Broader impacts and recommendations

Our findings spotlight the problem of expecting initiatives to reduce racial disparities when they are not explicitly designed to do so. PRTs need to overtly consider race during their development and adopt policies and practices that incorporate race.

Feedback from the sites also suggests that the current PRTs supplement and drive broad policy change. The PRTs engage stakeholders in meaningful collaboration and foster conversations about over-reliance on jail. And in Lucas and St. Louis counties the goals of the PRT are not limited to pretrial release; they also aim to move cases along by helping connect clients to attorneys and working out plea deals. These are valuable achievements that are not captured when we look exclusively at the number of releases.
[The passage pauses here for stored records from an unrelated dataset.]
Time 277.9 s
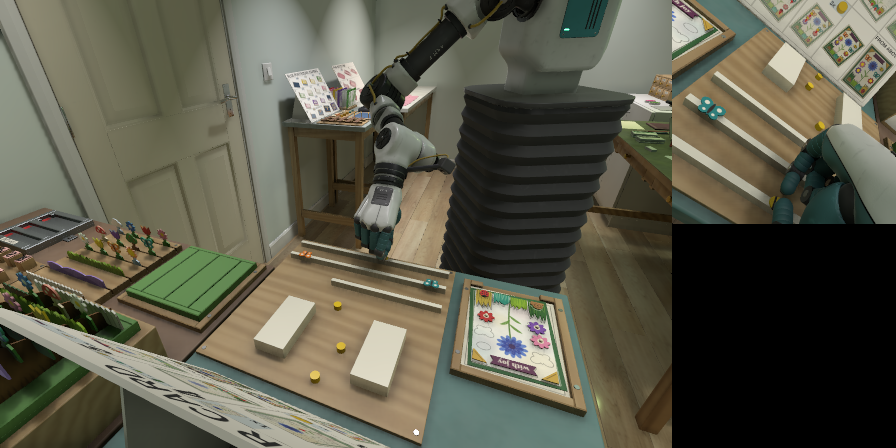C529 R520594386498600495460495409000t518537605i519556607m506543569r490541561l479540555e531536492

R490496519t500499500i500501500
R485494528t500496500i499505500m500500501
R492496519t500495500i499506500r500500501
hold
We recommend jurisdictions draw on PRTs as a foundation for collaboration, collective problem solving, and informed decision making. They can also use the data to explore avenues for innovation, as happened during COVID-19. In addition, we recommend that jurisdictions reconsider who is eligible for PRT review, including explicit consideration of race and potentially expanding eligible charges.

Understanding that all sites have limitations to capacity and resources, we believe that transparent and intentional selection criteria are crucial to establishing a fair process. To this end, we recommend sites seek to improve the transparency of PRTs. Systematizing the steps involved in selecting people for review can help to reduce the influence of bias or excessive subjectivity and improve fairness.
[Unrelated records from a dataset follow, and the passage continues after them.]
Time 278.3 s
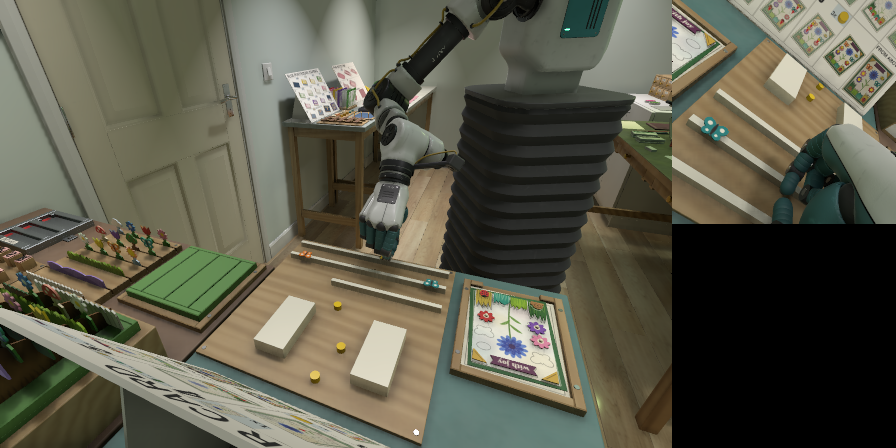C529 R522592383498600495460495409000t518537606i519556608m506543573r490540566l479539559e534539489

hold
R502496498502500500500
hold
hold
We recommend increasing the number of people reviewed for release. One mechanism to do this is expanded eligibility criteria. St. Louis and Pima Counties are already considering such changes by expanding to include more charges, like people held on a violent charge or a probation violation. We also recommend using the PRT process to drive policy change. If PRT members, for example, see that a specific charge often results in a release, they could recommend pretrial supervision for such a charge as a de facto policy. This would keep more people out of jail and reserve PRT resources for more complex cases. Ongoing data review can help inform such policymaking.

PRTs are a first step, but the data suggests the teams can go further. Sites should use the data to inform PRT changes and the potential is there for broader impact.